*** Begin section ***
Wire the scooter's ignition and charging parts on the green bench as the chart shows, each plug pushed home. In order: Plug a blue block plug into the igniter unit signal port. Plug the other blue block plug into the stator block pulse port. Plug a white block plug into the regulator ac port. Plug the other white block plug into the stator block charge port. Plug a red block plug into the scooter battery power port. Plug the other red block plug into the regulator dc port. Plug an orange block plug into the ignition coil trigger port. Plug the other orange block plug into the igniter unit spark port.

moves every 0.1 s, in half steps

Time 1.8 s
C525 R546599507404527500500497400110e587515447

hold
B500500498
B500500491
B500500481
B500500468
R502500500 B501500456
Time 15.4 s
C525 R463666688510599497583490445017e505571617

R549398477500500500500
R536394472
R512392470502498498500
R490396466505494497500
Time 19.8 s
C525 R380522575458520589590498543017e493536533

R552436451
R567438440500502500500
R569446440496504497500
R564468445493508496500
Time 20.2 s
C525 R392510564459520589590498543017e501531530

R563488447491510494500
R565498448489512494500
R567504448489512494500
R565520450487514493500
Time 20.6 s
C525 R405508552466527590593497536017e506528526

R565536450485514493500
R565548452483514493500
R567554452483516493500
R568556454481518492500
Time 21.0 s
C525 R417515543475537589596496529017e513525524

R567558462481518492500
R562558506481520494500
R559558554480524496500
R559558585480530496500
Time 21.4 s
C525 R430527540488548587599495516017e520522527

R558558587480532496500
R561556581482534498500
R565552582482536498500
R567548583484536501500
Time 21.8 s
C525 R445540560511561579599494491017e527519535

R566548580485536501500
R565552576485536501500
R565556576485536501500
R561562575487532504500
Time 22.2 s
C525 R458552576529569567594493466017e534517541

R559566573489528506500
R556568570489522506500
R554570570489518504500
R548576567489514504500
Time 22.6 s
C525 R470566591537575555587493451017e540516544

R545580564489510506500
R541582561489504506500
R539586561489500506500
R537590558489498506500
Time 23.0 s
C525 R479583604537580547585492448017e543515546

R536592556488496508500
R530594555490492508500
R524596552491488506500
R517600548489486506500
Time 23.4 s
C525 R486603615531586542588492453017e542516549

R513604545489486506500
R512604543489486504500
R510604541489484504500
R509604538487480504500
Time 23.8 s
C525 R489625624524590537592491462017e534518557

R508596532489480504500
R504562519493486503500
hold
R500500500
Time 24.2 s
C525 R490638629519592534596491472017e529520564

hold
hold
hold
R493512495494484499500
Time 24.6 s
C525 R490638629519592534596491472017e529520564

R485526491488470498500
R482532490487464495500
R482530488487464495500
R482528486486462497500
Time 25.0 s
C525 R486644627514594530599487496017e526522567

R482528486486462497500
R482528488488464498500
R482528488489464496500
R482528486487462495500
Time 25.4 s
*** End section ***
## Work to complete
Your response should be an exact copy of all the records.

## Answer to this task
Wire the scooter's ignition and charging parts on the green bench as the chart shows, each plug pushed home. In order: Plug a blue block plug into the igniter unit signal port. Plug the other blue block plug into the stator block pulse port. Plug a white block plug into the regulator ac port. Plug the other white block plug into the stator block charge port. Plug a red block plug into the scooter battery power port. Plug the other red block plug into the regulator dc port. Plug an orange block plug into the ignition coil trigger port. Plug the other orange block plug into the igniter unit spark port.

moves every 0.1 s, in half steps

Time 1.8 s
C525 R546599507404527500500497400110e587515447

hold
B500500498
B500500491
B500500481
B500500468
R502500500 B501500456
Time 15.4 s
C525 R463666688510599497583490445017e505571617

R549398477500500500500
R536394472
R512392470502498498500
R490396466505494497500
Time 19.8 s
C525 R380522575458520589590498543017e493536533

R552436451
R567438440500502500500
R569446440496504497500
R564468445493508496500
Time 20.2 s
C525 R392510564459520589590498543017e501531530

R563488447491510494500
R565498448489512494500
R567504448489512494500
R565520450487514493500
Time 20.6 s
C525 R405508552466527590593497536017e506528526

R565536450485514493500
R565548452483514493500
R567554452483516493500
R568556454481518492500
Time 21.0 s
C525 R417515543475537589596496529017e513525524

R567558462481518492500
R562558506481520494500
R559558554480524496500
R559558585480530496500
Time 21.4 s
C525 R430527540488548587599495516017e520522527

R558558587480532496500
R561556581482534498500
R565552582482536498500
R567548583484536501500
Time 21.8 s
C525 R445540560511561579599494491017e527519535

R566548580485536501500
R565552576485536501500
R565556576485536501500
R561562575487532504500
Time 22.2 s
C525 R458552576529569567594493466017e534517541

R559566573489528506500
R556568570489522506500
R554570570489518504500
R548576567489514504500
Time 22.6 s
C525 R470566591537575555587493451017e540516544

R545580564489510506500
R541582561489504506500
R539586561489500506500
R537590558489498506500
Time 23.0 s
C525 R479583604537580547585492448017e543515546

R536592556488496508500
R530594555490492508500
R524596552491488506500
R517600548489486506500
Time 23.4 s
C525 R486603615531586542588492453017e542516549

R513604545489486506500
R512604543489486504500
R510604541489484504500
R509604538487480504500
Time 23.8 s
C525 R489625624524590537592491462017e534518557

R508596532489480504500
R504562519493486503500
hold
R500500500
Time 24.2 s
C525 R490638629519592534596491472017e529520564

hold
hold
hold
R493512495494484499500
Time 24.6 s
C525 R490638629519592534596491472017e529520564

R485526491488470498500
R482532490487464495500
R482530488487464495500
R482528486486462497500
Time 25.0 s
C525 R486644627514594530599487496017e526522567

R482528486486462497500
R482528488488464498500
R482528488489464496500
R482528486487462495500
Time 25.4 s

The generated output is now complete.